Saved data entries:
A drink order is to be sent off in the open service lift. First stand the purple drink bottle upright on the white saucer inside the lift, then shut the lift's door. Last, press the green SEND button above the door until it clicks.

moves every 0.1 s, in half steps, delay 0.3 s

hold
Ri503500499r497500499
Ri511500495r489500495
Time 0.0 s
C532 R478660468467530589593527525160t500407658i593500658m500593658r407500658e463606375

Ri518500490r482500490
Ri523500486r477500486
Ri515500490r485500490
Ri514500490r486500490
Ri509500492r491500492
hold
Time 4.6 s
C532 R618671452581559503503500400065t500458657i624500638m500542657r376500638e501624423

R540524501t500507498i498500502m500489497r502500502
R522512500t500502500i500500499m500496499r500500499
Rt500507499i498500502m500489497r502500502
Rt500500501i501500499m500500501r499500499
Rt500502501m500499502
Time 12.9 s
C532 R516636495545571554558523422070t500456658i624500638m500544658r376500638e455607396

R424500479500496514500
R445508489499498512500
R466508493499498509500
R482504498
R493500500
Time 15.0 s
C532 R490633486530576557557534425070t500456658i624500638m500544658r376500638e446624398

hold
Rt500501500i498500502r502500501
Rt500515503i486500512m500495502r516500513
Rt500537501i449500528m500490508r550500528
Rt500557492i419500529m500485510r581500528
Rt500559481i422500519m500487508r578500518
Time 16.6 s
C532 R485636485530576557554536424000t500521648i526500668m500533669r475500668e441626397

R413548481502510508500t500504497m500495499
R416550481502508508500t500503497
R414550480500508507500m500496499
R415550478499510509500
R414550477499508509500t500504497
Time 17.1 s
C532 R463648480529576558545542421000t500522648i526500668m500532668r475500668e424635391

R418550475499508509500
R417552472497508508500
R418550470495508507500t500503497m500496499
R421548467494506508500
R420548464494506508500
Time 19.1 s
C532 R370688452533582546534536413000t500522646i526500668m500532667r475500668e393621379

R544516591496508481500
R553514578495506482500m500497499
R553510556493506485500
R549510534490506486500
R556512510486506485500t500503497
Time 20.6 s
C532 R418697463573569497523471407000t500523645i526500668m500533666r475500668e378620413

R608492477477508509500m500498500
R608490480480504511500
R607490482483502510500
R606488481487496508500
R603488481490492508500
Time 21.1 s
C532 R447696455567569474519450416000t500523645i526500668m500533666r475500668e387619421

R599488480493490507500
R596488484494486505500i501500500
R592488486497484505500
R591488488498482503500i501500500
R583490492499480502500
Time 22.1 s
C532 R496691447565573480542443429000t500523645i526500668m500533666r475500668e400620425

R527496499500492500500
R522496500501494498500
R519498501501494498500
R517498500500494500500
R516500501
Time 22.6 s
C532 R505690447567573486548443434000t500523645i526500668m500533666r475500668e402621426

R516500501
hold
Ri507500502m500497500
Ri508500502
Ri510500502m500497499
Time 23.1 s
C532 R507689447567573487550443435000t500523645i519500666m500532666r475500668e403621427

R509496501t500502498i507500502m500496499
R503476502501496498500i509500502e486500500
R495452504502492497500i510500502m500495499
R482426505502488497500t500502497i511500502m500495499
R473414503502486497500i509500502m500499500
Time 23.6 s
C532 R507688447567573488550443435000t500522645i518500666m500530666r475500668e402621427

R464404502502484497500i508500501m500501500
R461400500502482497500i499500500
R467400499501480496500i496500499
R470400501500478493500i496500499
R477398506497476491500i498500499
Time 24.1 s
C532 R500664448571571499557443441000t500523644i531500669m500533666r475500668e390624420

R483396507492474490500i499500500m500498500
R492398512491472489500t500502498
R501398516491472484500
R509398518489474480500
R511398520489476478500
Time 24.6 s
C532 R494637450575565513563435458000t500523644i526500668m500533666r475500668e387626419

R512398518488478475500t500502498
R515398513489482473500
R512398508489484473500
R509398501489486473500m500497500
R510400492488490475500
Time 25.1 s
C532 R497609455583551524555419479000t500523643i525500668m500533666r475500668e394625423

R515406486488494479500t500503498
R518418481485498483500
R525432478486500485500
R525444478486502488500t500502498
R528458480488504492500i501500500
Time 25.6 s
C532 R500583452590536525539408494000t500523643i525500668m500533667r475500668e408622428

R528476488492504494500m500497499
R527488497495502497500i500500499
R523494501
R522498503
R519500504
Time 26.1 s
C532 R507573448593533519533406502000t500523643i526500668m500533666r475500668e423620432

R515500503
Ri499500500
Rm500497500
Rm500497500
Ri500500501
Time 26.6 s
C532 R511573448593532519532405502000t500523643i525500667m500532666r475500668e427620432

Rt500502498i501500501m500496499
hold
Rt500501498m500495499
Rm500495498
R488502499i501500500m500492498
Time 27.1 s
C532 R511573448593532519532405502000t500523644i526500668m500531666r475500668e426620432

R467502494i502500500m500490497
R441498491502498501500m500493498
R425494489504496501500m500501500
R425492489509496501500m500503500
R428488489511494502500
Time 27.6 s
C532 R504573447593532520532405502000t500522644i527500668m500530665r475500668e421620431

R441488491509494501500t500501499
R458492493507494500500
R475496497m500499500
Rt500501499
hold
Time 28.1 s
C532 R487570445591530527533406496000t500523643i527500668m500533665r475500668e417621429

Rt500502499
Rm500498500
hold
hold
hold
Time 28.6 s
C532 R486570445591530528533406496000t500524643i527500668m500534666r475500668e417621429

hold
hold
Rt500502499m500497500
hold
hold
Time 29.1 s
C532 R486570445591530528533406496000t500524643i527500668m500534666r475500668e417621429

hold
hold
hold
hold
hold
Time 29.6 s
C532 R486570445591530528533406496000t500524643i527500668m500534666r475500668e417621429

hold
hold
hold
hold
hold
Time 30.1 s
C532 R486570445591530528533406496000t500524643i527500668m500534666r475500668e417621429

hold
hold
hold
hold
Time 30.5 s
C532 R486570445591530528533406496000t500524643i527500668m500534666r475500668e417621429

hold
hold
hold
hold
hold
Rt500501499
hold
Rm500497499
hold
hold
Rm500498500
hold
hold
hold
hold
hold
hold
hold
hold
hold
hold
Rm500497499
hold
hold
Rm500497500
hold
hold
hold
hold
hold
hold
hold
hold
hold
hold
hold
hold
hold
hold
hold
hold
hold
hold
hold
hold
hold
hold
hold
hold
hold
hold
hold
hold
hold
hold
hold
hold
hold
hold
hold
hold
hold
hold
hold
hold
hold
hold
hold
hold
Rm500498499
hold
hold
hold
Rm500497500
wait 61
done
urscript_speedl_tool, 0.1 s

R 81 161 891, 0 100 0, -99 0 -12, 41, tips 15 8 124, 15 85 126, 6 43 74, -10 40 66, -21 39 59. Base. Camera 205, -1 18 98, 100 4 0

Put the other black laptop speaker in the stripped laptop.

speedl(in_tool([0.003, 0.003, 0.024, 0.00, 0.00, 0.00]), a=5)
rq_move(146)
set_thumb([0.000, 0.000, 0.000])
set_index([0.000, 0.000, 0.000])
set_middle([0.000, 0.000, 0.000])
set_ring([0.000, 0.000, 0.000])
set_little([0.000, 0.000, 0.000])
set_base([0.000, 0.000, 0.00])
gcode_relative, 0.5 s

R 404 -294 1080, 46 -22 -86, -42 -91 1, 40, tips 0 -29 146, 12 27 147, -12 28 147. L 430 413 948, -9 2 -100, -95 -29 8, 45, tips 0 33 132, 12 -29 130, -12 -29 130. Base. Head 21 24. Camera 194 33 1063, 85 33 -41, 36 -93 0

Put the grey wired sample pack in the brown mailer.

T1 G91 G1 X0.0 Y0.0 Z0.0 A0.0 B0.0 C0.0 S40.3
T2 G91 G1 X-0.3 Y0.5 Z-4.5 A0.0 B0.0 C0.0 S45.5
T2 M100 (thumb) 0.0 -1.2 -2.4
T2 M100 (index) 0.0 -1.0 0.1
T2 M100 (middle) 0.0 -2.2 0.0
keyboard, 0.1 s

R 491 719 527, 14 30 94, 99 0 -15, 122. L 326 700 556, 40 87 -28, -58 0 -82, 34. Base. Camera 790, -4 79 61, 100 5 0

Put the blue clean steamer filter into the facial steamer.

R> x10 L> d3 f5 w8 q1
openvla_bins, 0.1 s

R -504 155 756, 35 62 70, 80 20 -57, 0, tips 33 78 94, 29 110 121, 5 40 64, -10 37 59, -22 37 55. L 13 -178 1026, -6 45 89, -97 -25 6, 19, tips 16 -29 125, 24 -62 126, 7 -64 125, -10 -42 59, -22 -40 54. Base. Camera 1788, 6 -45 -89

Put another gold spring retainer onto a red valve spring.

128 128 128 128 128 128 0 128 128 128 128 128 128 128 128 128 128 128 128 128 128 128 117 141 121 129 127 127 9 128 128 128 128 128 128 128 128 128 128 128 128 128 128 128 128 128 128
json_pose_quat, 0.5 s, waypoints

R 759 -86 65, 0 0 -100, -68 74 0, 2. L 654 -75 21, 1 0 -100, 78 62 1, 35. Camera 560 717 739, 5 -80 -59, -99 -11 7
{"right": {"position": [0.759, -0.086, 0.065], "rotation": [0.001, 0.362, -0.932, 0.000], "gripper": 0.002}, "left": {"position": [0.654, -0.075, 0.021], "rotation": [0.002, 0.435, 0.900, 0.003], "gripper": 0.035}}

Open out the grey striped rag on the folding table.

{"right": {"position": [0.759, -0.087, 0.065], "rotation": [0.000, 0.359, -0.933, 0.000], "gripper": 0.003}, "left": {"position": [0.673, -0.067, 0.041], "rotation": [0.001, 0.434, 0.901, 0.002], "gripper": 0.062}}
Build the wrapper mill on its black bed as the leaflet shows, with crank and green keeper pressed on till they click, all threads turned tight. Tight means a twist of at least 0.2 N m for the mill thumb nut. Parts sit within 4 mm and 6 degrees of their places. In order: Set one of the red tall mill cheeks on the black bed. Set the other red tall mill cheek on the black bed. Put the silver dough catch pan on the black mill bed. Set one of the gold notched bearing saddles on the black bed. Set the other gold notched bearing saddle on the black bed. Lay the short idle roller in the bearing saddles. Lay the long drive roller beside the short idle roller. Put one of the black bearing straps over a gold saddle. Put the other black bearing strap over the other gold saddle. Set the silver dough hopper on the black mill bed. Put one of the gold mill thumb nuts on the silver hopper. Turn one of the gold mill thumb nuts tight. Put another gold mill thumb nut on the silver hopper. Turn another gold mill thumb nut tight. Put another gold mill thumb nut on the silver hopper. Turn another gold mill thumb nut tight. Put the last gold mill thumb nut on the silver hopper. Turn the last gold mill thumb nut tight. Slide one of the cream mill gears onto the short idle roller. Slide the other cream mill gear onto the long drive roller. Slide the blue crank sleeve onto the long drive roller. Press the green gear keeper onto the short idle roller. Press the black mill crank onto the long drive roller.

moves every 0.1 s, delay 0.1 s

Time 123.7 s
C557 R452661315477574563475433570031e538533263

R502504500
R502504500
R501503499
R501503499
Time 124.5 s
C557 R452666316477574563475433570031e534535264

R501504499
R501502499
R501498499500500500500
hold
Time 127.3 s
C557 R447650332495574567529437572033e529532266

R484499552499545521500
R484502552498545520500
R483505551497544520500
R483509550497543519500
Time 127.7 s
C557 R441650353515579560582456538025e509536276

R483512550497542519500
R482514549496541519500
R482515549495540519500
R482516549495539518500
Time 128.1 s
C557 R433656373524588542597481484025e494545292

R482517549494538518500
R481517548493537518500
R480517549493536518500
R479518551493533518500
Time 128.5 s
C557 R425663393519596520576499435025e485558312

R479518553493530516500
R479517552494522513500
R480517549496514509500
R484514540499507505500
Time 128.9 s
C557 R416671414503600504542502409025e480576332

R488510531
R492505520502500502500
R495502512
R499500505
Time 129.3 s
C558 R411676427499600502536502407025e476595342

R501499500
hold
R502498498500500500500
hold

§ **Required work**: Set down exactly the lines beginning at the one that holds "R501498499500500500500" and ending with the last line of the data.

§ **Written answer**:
R501498499500500500500
hold
Time 127.3 s
C557 R447650332495574567529437572033e529532266

R484499552499545521500
R484502552498545520500
R483505551497544520500
R483509550497543519500
Time 127.7 s
C557 R441650353515579560582456538025e509536276

R483512550497542519500
R482514549496541519500
R482515549495540519500
R482516549495539518500
Time 128.1 s
C557 R433656373524588542597481484025e494545292

R482517549494538518500
R481517548493537518500
R480517549493536518500
R479518551493533518500
Time 128.5 s
C557 R425663393519596520576499435025e485558312

R479518553493530516500
R479517552494522513500
R480517549496514509500
R484514540499507505500
Time 128.9 s
C557 R416671414503600504542502409025e480576332

R488510531
R492505520502500502500
R495502512
R499500505
Time 129.3 s
C558 R411676427499600502536502407025e476595342

R501499500
hold
R502498498500500500500
hold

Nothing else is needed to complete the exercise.